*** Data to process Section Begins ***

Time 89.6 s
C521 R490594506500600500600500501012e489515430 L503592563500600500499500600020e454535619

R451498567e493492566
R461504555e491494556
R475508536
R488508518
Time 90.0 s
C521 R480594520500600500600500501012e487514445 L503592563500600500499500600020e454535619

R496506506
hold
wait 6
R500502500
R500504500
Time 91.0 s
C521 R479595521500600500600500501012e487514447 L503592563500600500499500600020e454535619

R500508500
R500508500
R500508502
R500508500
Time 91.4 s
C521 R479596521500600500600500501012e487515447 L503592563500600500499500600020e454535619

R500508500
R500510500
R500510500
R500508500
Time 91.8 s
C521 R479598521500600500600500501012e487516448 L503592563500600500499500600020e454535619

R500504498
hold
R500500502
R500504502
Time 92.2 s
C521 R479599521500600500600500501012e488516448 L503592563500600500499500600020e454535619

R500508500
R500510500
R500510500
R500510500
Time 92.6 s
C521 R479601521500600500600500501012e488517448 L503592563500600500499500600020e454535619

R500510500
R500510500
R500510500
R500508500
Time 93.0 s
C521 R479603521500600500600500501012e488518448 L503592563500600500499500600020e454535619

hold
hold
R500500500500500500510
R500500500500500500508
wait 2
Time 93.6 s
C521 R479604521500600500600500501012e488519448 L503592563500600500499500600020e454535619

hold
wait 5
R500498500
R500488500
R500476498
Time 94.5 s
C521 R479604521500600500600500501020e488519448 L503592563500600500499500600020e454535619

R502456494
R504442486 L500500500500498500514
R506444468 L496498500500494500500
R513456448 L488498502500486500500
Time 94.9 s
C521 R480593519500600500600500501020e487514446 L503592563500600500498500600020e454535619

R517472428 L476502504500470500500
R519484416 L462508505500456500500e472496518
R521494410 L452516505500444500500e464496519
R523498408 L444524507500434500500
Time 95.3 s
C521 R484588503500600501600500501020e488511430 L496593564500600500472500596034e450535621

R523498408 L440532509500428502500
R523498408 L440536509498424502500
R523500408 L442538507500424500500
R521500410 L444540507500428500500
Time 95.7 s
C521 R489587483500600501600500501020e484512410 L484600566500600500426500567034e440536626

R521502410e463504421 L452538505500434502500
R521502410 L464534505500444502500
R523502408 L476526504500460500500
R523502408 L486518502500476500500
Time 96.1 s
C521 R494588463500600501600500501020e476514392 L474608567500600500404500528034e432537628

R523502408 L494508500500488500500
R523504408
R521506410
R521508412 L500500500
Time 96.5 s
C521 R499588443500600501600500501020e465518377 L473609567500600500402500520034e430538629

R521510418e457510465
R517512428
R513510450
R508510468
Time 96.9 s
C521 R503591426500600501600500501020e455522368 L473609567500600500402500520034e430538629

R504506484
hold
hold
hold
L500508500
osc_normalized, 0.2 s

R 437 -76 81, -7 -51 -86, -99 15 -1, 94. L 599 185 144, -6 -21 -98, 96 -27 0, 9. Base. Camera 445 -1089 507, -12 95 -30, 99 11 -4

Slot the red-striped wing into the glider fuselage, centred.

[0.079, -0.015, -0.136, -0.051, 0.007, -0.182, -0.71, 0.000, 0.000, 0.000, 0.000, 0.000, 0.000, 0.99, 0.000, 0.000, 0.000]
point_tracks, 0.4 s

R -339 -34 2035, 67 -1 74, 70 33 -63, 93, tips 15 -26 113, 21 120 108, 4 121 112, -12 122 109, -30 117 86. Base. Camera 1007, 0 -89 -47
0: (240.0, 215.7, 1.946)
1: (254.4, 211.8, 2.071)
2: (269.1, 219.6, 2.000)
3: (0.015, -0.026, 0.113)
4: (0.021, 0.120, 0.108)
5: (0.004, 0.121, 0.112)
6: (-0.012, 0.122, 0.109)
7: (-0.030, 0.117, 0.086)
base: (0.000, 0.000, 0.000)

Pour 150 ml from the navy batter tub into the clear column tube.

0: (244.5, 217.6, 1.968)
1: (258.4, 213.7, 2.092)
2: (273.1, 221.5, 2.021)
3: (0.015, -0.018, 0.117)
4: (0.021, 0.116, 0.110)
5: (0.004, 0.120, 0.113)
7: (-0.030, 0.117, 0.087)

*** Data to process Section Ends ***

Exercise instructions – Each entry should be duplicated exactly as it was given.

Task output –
Time 89.6 s
C521 R490594506500600500600500501012e489515430 L503592563500600500499500600020e454535619

R451498567e493492566
R461504555e491494556
R475508536
R488508518
Time 90.0 s
C521 R480594520500600500600500501012e487514445 L503592563500600500499500600020e454535619

R496506506
hold
wait 6
R500502500
R500504500
Time 91.0 s
C521 R479595521500600500600500501012e487514447 L503592563500600500499500600020e454535619

R500508500
R500508500
R500508502
R500508500
Time 91.4 s
C521 R479596521500600500600500501012e487515447 L503592563500600500499500600020e454535619

R500508500
R500510500
R500510500
R500508500
Time 91.8 s
C521 R479598521500600500600500501012e487516448 L503592563500600500499500600020e454535619

R500504498
hold
R500500502
R500504502
Time 92.2 s
C521 R479599521500600500600500501012e488516448 L503592563500600500499500600020e454535619

R500508500
R500510500
R500510500
R500510500
Time 92.6 s
C521 R479601521500600500600500501012e488517448 L503592563500600500499500600020e454535619

R500510500
R500510500
R500510500
R500508500
Time 93.0 s
C521 R479603521500600500600500501012e488518448 L503592563500600500499500600020e454535619

hold
hold
R500500500500500500510
R500500500500500500508
wait 2
Time 93.6 s
C521 R479604521500600500600500501012e488519448 L503592563500600500499500600020e454535619

hold
wait 5
R500498500
R500488500
R500476498
Time 94.5 s
C521 R479604521500600500600500501020e488519448 L503592563500600500499500600020e454535619

R502456494
R504442486 L500500500500498500514
R506444468 L496498500500494500500
R513456448 L488498502500486500500
Time 94.9 s
C521 R480593519500600500600500501020e487514446 L503592563500600500498500600020e454535619

R517472428 L476502504500470500500
R519484416 L462508505500456500500e472496518
R521494410 L452516505500444500500e464496519
R523498408 L444524507500434500500
Time 95.3 s
C521 R484588503500600501600500501020e488511430 L496593564500600500472500596034e450535621

R523498408 L440532509500428502500
R523498408 L440536509498424502500
R523500408 L442538507500424500500
R521500410 L444540507500428500500
Time 95.7 s
C521 R489587483500600501600500501020e484512410 L484600566500600500426500567034e440536626

R521502410e463504421 L452538505500434502500
R521502410 L464534505500444502500
R523502408 L476526504500460500500
R523502408 L486518502500476500500
Time 96.1 s
C521 R494588463500600501600500501020e476514392 L474608567500600500404500528034e432537628

R523502408 L494508500500488500500
R523504408
R521506410
R521508412 L500500500
Time 96.5 s
C521 R499588443500600501600500501020e465518377 L473609567500600500402500520034e430538629

R521510418e457510465
R517512428
R513510450
R508510468
Time 96.9 s
C521 R503591426500600501600500501020e455522368 L473609567500600500402500520034e430538629

R504506484
hold
hold
hold
L500508500
osc_normalized, 0.2 s

R 437 -76 81, -7 -51 -86, -99 15 -1, 94. L 599 185 144, -6 -21 -98, 96 -27 0, 9. Base. Camera 445 -1089 507, -12 95 -30, 99 11 -4

Slot the red-striped wing into the glider fuselage, centred.

[0.079, -0.015, -0.136, -0.051, 0.007, -0.182, -0.71, 0.000, 0.000, 0.000, 0.000, 0.000, 0.000, 0.99, 0.000, 0.000, 0.000]
point_tracks, 0.4 s

R -339 -34 2035, 67 -1 74, 70 33 -63, 93, tips 15 -26 113, 21 120 108, 4 121 112, -12 122 109, -30 117 86. Base. Camera 1007, 0 -89 -47
0: (240.0, 215.7, 1.946)
1: (254.4, 211.8, 2.071)
2: (269.1, 219.6, 2.000)
3: (0.015, -0.026, 0.113)
4: (0.021, 0.120, 0.108)
5: (0.004, 0.121, 0.112)
6: (-0.012, 0.122, 0.109)
7: (-0.030, 0.117, 0.086)
base: (0.000, 0.000, 0.000)

Pour 150 ml from the navy batter tub into the clear column tube.

0: (244.5, 217.6, 1.968)
1: (258.4, 213.7, 2.092)
2: (273.1, 221.5, 2.021)
3: (0.015, -0.018, 0.117)
4: (0.021, 0.116, 0.110)
5: (0.004, 0.120, 0.113)
7: (-0.030, 0.117, 0.087)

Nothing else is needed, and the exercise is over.